Tuesday, December 18, 2012

The Hobbit Review: Great Expectations

               The famous Dickens book Great Expectations is quite good.  Possessing great expectation for something, on the other hand, can lead to great disappointment or great reward (a theme in Great Expectations, go figure).  There is no doubt that Peter Jackson's journey back into Middle Earth carries the burden of great anticipation and the weight of, well a ring.  There are not enough positive adjectives to describe the sheer brilliance of his Lord of the Rings interpretation. However, there are not words to describe how misguided Jackson's King Kong film was. Thus, when  approaching The Hobbit: An Unexpected Journey, I tried my best to taper my high expectations.  I knew The Hobbit to be a simpler, less apocalyptic story than The Lord of the Rings, but couldn't help but revel in some of the near-nostalgic hype of a new Tolkien movie.
                How then, was the first in the three Hobbit movies?  Well, it's hard to fully answer the question.  Peter Jackson pulled a King Kong in the first 35 minutes (aka he left in unnecessary things that should have just been cut).  I kept wanting to steal Sting from Bilbo and use the blue blade to slice at several scenes.  It took a bit of time to fall into the story because of the first chunk of the movie.  Once I did, I was able to appreciate Thorin the almost Dwarf King (Richard Armitage) and the battles with talking trolls, goblins, and the like.  I wasn't a huge fan of Thorin's almost comical foe The White Orc.  Still, I enjoyed Martin Freeman's hesitant but ultimately brave Bilbo and was grateful to see more of the Middle Earth (and let's face it New Zealand) that I've come to love.  Setting itself up for a battle with a dragon, the possible emergence of a necromancer, and the annoyingly stupid White Orc, The Hobbit featured the truly creepy and inevitable riddles game between Gollum and Bilbo and let us peak into the pre-Rings lives of Gandulf, Bilbo, Elrond, and Galadriel.
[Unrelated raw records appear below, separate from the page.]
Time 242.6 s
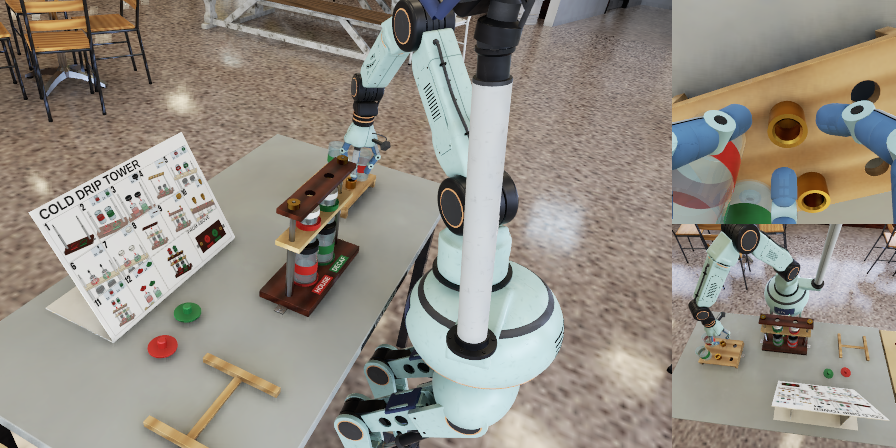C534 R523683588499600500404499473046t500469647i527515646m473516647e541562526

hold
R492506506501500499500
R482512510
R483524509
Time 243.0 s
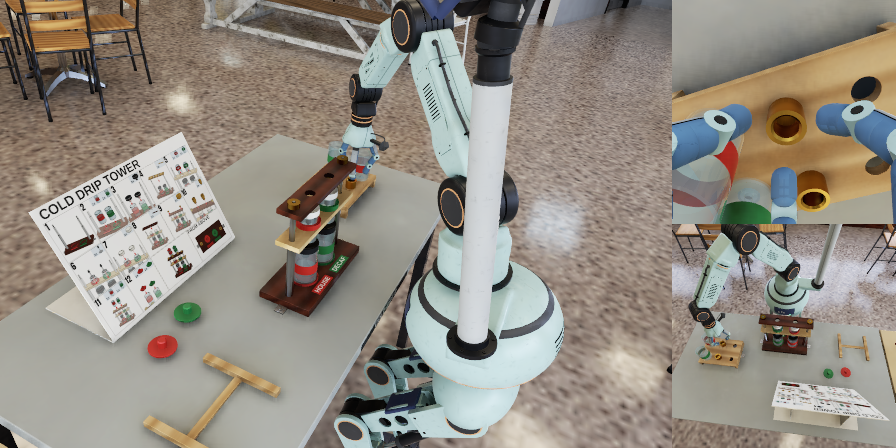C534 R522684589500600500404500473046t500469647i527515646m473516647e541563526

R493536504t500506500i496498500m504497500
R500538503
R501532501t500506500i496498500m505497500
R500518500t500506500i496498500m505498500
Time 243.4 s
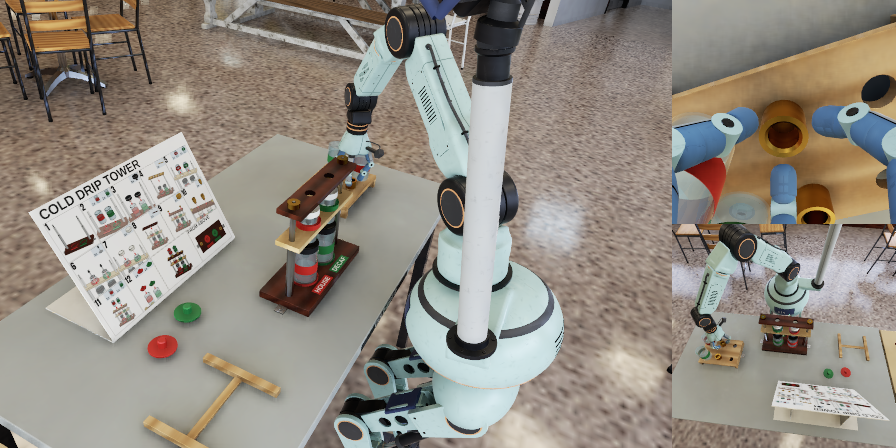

             So then, how was the movie?  I still haven't answered the question.  It wasn't the same as the Lord of the Rings.  It isn't the same story though, so really that isn't a fair assessment.  It was entertaining, and featured some lovable dwarfs, wizards, and of course, a hobbit.  With a childlike plot (not necessarily bad, just different), The Hobbit was, by itself, a good film.  Was it great?  No.  Am I still excited about the next two films and incredibly annoyed to wait a year for the second film?  Absolutely.  In fact, I'd say I have rather high expectations for the next films, and only a little trepidation.  After all, to quote Bilbo in the end of the first film.  "I do believe the worst is behind us."  The Hobbit wasn't the worst.  It just wasn't the Lord of the Rings, and could stand to lose 30 minutes, and gain a more interesting villain. From the set up for the next film, it would seem that the stakes are raised and the story will be more action-driven in the sequel. I for one, will still be back next December for another journey.  May it be as worthy of great expectations as Lord of the Rings.